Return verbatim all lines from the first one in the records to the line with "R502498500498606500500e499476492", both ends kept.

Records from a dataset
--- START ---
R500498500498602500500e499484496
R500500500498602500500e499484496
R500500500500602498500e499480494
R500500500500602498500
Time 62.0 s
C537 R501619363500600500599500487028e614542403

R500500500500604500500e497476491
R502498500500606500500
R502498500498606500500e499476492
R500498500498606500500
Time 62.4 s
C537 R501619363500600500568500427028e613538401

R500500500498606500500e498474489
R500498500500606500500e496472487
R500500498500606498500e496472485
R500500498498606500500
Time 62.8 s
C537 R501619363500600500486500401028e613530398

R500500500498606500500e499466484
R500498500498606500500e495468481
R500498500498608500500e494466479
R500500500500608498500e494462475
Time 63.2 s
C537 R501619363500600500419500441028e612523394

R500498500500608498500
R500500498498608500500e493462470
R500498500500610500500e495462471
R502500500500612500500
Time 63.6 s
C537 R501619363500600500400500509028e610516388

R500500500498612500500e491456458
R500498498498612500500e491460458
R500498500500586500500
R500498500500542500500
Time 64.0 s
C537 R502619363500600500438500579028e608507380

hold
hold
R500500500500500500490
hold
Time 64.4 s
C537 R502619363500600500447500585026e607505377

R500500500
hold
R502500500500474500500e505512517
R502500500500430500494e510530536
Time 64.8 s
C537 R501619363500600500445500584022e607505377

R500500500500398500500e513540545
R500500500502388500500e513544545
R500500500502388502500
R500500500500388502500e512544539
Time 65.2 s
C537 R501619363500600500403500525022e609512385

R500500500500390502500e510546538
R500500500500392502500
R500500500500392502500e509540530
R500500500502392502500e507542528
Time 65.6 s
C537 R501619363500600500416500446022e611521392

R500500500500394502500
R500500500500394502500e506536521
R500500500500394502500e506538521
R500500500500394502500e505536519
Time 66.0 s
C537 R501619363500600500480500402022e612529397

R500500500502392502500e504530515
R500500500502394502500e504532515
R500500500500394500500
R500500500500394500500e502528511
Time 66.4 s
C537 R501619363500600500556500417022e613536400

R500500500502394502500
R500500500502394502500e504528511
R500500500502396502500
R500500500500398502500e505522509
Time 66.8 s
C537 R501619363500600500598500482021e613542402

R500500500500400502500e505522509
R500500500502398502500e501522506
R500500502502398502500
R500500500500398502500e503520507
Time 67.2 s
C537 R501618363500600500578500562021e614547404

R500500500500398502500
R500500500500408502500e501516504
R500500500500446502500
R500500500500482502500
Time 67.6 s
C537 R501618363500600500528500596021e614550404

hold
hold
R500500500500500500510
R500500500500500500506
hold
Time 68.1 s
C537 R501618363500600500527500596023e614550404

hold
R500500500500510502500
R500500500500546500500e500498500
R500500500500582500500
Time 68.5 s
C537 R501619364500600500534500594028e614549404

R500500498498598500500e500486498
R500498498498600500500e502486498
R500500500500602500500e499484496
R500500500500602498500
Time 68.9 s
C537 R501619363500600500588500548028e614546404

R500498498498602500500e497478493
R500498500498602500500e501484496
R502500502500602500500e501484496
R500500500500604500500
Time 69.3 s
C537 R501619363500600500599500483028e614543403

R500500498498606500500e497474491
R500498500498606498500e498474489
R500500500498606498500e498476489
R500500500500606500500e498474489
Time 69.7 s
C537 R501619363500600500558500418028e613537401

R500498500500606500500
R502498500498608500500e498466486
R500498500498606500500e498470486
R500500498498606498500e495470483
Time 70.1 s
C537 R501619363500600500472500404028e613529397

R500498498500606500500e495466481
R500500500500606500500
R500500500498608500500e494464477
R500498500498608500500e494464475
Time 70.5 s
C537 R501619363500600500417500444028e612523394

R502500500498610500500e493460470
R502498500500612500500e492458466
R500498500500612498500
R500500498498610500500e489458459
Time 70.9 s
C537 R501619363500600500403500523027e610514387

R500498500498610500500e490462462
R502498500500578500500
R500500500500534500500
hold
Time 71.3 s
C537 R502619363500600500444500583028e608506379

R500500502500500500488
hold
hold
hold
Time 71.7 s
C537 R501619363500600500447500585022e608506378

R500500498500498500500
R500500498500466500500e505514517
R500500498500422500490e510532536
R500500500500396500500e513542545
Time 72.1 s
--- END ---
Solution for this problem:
R500498500498602500500e499484496
R500500500498602500500e499484496
R500500500500602498500e499480494
R500500500500602498500
Time 62.0 s
C537 R501619363500600500599500487028e614542403

R500500500500604500500e497476491
R502498500500606500500
R502498500498606500500e499476492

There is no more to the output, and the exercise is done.